Legislative Council: Thursday, April 30, 2020

Contents

Public Housing

The Hon. I. PNEVMATIKOS (15:11): And I have a supplementary: will the minister commit to building more housing, or at least stop selling public housing, to meet the demand or is it the case that she believes more public housing is not the answer?

The Hon. J.M.A. LENSINK (Minister for Human Services) (15:11): That's leading with a glass jaw. This is coming from the party that, under the 'leadership'—if I can use that term—of former treasure Tom Koutsantonis, was into wholesale flogging of the South Australian public Housing Trust assets. Even the 1000 Homes in 1000 Days program was but a slogan in that it was not 1,000 additional properties but 1,000 rebuilt properties, and the way that was funded was to sell existing Housing Trust properties. It potentially ended up with a net loss. We have a sales and viability program which is continuing—

An honourable member interjecting:

The Hon. J.M.A. LENSINK: It is a continuing program, and it is in the forward estimates from the Labor Party's years in office.

Members interjecting:

The Hon. J.M.A. LENSINK: No; we're not doing worse. We are doing better.

Members interjecting:

The PRESIDENT: Order!

The Hon. J.M.A. LENSINK: In Labor's time in office the sales and viability program was running at 500 properties per annum. This is the party that claims to care about—

Members interjecting:

The PRESIDENT: Order!

The Hon. J.M.A. LENSINK: —people who are underprivileged, yet the Labor Party was selling Housing Trust properties in the order of 500 a year; something like $1 billion in 10 years, or something in that order. I have quoted those figures to the parliament before, and I am amazed and shocked—

The Hon. S.G. Wade interjecting:

The PRESIDENT: Minister for Health and Wellbeing, you don't need to add anything.
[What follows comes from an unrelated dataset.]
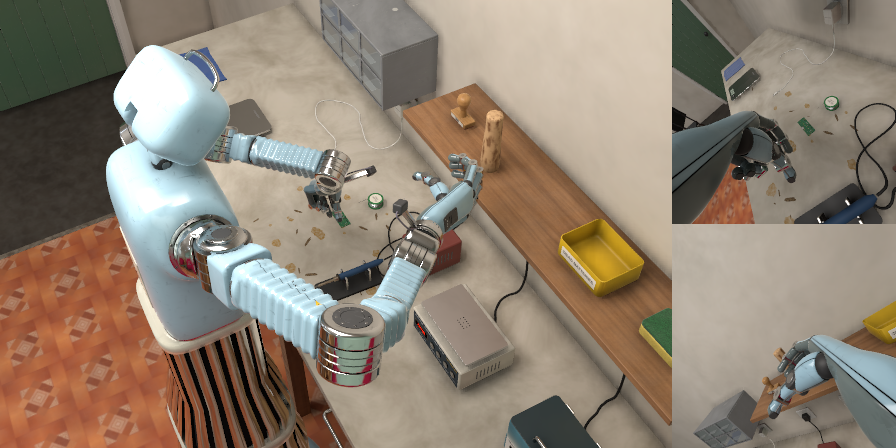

The Hon. J.M.A. LENSINK: —that the Labor Party even raises this issue. We do have some sales of properties because some of them become surplus and we are putting in new ones, and so forth. Our program is running at less than half of what Labor's was in those years.

Through our strategy that was released last year—and I think potentially through the budget stimulus as well—we are intending to provide some new public housing. There is also the stock that was transferred to the social housing sector, the community housing providers. They are increasing their stock of new build through that program. We have also had a focus on affordable housing, because when people get into rental stress or have trouble paying their mortgages they may become homeless and then fall into needing assistance from the state government.

As part of the early intervention measures we have been very strong on saying that we need to have a boost for affordable housing, and so that is a large component of what the 10-year strategy is. We think that's actually a neglected part of the market because a lot of people are either working, or there may be a household where some people who are Centrelink recipients are sharing a house with people who are working and so forth but their incomes aren't that high, and they would really like to get into the affordable purchase.

So those are the areas that we are focused on: having a large strategy in which we have managed to get a number of private developers on board in that sense so that we are building the sort of stock that South Australians want.